The Welsh Ambulance Service is paying tribute to its volunteers as part of International Volunteer Day. International Volunteer Day (5th December) is an annual celebration of the contribution that millions of people across the globe make through volunteering.
Volunteer Car Service Drivers use their own vehicles to transport people to routine hospital appointments, including dialysis, oncology and outpatient appointments. In 2022/23, they made 48,150 journeys across Wales and covered more than one and a half million miles – the equivalent of driving to the moon and back three times.

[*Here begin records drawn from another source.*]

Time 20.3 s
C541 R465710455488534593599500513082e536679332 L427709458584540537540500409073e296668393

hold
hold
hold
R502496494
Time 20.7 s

Among them is Eirian Williams, a former police officer and professional snooker referee, who started volunteering for the ambulance service in 2008.
The 68-year-old, from Llanelli, was inspired to join the Volunteer Car Service during his ‘down time’ from snooker, and now volunteers three days per week. He said:
I loved my professional snooker career, but the competition calendar meant I also had a lot of time off, especially over the summer months.

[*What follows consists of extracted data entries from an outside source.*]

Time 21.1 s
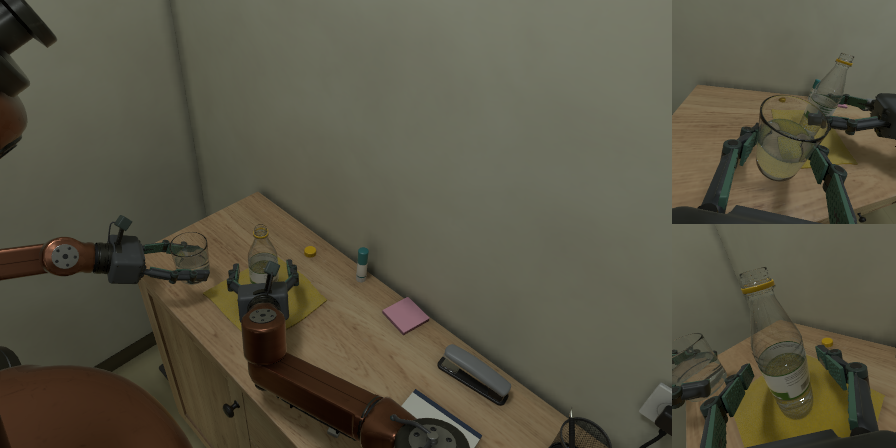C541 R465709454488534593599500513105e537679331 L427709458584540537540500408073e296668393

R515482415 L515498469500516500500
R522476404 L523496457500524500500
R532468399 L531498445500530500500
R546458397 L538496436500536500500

I was chatting to a friend who suggested I try volunteering, and another friend said the ambulance service were taking on – the rest, as they say, is history.

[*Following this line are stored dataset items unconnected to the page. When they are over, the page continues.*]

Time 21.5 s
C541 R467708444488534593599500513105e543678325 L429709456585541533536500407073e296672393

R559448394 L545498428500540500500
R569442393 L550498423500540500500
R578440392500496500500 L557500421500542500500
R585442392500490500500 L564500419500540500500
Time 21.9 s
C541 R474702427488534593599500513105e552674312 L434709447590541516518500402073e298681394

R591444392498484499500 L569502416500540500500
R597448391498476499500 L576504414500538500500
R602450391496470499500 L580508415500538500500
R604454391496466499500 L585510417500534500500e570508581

Eirian joined Dyfed Powys Police in 1975 and worked predominantly in the road traffic team based in Llanelli. He retired from the police in 1993 after spells at Llandeilo and Ammanford stations, including in CID.
Eirian gained the Class C Snooker Referees accreditation in 1981 and within five years, was the Senior Welsh Referee in the Home International Series. He refereed his first World Ranking final in 1998 at the Regal Welsh tournament in Newport, as well as four World Championship Finals at Sheffield’s Crucible Theatre in 2001, 2005, 2007 and 2010. He added:
It’s mostly appointments in Wales that I take patients to, but I’ve also been as far afield as Liverpool, Birmingham, Bristol and Great Ormond Street Hospital in London.
You meet some interesting people, but my philosophy is to wait for them to start the conversation because you never know if someone wants some time to reflect if they’re going to an important appointment.
You don’t have to be available every day of the week, but if your lifestyle means that you have often have time on your hands, then come and join us and give back to the community.
Community First Responders are volunteers who attend 999 calls in their community and administer first aid in the precious first minutes before an ambulance arrives. They are trained by the ambulance service to administer first aid, including oxygen therapy and cardiopulmonary resuscitation, as well as the use of a defibrillator.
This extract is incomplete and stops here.